そこまでして僕の家まで迎えに来て、一体何がしたいのだろう。ただ一緒に登校したいだけとはあんまり思えないし。やはり女子というものは難しいな。
「確かあなたは日向君のお姉さんの……秋穂さんだったかしら」
「う、うん。そうだけど……」
目に見えてアキ姉は動揺している。確かに無理もないだろう。冬美の噂はアキ姉だって知っているだろうし、初めて会ってこんな状況なら余計に混乱するだろう。

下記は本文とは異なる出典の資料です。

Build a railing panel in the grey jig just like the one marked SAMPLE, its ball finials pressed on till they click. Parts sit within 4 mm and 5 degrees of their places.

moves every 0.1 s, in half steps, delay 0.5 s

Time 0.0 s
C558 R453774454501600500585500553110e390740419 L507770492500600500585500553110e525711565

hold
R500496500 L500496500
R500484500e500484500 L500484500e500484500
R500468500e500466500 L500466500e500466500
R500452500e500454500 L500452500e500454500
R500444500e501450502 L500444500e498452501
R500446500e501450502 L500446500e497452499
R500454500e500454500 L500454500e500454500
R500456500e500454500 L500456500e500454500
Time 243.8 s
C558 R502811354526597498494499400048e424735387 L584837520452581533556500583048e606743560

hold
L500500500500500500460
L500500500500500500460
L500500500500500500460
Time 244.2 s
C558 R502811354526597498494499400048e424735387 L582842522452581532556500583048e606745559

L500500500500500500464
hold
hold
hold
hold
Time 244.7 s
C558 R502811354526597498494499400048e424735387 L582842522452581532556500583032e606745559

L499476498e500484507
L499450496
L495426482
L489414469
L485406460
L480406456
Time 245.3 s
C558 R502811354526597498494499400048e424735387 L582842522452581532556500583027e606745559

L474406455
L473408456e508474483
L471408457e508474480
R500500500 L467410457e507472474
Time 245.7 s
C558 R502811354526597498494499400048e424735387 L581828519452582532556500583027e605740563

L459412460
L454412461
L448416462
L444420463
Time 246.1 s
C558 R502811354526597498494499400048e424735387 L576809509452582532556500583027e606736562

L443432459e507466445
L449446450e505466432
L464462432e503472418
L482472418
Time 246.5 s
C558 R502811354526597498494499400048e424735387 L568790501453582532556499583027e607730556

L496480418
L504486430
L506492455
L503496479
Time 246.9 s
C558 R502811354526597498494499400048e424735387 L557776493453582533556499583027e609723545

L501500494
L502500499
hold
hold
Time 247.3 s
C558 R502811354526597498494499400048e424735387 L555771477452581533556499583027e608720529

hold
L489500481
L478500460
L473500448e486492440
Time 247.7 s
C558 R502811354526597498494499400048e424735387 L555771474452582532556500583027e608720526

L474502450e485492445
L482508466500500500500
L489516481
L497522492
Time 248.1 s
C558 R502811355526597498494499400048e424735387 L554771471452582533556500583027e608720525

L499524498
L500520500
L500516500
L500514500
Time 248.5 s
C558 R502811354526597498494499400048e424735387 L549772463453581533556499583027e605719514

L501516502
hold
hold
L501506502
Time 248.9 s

とても気まずい雰囲気になってしまったがこうして全員固まったままでいるわけにもいかない。
「とりあえず二人とも、歩きながら話そうか……」
左にはアキ姉、右には冬美という誰もがうらやむ状況ではあるのだけれど、僕の心はそんな余裕があるはずもなくバックバクだった。
この三人で歩くのが早い時間で良かったと本当に思う。誰かに見られるかもしれないと思うと恐ろしくてたまらない。
「それで日向、どうして冬美さんがうちの前に来ていたの?」
アキ姉からそう聞かれる。僕はどう説明したものか。歩きながら考えることにした。